The number of pages and table content will determine the amount of memory artemis uses.
Ex: If a table has 5 columns and 1000 pages and you provide 1000 pages to getRows(), artemis will return back all of the data. This may be ok. If the 5 columns only have numbers or small text then it probably will not require a lot of memory.
However, if each column contain 1MB of data and there are 1000 rows, then artemis will end up using a lot of memory.
Since the Current.mdb database can potentially be very large we do not want to parse all pages at once. We will need to parse them in chunks.
import { EseDatabase } from "./artemis-api/src/windows/ese.ts";
import { WindowsError } from "./artemis-api/src/windows/errors.ts";
function main() {
// Provide path to the UAL file
const path = "C:\\Windows\\System32\\LogFiles\\sum\\Current.mdb";
const ese = new EseDatabase(path);
// Get array of Catalog entries
const catalog = ese.catalogInfo();
if (catalog instanceof WindowsError) {
return catalog;
}
const name = "CLIENTS";
const info = ese.tableInfo(catalog, name);
const pages = ese.getPages(info.table_page);
if (pages instanceof WindowsError) {
return;
}
console.log(pages.length);
const chunk_limit = 80;
let page_chunks = [];
// Instead of using all pages at once. Divide the pages into smaller chunks and parse them
for (const page of pages) {
if (page_chunks.length != chunk_limit) {
page_chunks.push(page);
continue;
}
// getRows() returns Record<string, EseTable[][]>
const data = ese.getRows(page_chunks, info);
if (data instanceof WindowsError) {
return;
}
console.log(data["CLIENTS"].length);
// Go through all rows
for (const row of data["CLIENTS"]) {
// Go through all columns
for (const column of row) {
console.log(
`Name: ${column.column_name} - Type: ${column.column_type} - Data: ${column.column_data}`,
);
}
}
page_chunks = [];
}
// Just in case we have any leftover pages
if (page_chunks.length != 0) {
const data = ese.getRows(page_chunks, info);
if (data instanceof WindowsError) {
return;
}
console.log(data["CLIENTS"].length);
}
}
main();
The above code puts our pages into smaller chunks before calling the function getRows(), this allows to us to get all of the data associated with the CLIENTS table while keeping memory usage low.
Additional details on ColumnTypes and EseTable structure can be found here
There is no perfect number when deciding the number of pages to provide to getRows().

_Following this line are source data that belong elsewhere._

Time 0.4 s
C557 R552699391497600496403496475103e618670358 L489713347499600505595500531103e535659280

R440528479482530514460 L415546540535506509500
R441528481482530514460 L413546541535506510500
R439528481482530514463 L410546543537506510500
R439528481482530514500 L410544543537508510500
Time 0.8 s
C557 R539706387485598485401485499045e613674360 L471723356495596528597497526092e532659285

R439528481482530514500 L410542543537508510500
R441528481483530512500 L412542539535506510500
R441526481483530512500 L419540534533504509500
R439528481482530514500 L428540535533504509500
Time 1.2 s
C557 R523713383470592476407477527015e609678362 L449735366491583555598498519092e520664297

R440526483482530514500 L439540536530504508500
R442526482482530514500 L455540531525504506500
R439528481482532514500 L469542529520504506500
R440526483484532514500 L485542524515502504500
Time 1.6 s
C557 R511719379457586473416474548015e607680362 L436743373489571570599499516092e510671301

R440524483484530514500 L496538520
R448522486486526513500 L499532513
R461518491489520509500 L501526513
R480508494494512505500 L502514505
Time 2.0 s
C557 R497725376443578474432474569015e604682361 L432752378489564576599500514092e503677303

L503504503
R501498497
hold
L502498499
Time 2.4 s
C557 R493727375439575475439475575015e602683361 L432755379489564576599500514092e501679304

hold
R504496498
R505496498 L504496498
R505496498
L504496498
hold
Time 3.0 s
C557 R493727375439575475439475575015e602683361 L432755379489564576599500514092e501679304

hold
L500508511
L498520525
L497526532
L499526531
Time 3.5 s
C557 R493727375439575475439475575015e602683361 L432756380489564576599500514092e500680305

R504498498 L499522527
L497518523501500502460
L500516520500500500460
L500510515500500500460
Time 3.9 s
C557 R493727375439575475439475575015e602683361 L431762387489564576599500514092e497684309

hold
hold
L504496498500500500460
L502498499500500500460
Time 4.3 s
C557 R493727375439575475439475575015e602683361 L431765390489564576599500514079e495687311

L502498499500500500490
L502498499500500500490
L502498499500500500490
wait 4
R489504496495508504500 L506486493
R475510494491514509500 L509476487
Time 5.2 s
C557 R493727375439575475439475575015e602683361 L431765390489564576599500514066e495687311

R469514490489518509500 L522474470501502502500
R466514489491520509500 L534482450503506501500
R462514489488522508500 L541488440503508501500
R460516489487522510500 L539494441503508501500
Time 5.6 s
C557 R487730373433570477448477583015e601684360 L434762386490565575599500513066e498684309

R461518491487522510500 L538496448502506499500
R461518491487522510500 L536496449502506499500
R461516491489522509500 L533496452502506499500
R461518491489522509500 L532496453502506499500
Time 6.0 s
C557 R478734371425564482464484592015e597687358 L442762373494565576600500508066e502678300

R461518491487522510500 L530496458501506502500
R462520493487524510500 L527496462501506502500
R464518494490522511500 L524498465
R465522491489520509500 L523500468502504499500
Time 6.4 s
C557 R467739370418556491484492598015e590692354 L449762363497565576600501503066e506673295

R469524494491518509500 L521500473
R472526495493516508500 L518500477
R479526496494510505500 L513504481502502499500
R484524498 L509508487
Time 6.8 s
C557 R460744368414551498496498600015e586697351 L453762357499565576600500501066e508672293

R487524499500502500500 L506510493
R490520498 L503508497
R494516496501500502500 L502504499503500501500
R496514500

In general the higher the page number the faster artemis will be when parsing the database but at the cost of memory usage.
If you do not know what kind of data is an ESE database table:
- Review the TableInfo object!
- A safe page number would probably be between 50-100
For additional background, the Windows Search database contains almost 600 columns and can grow to be very very large. Artemis uses 400 page chunks to parse the Search database, which uses ~800-900MBs of memory.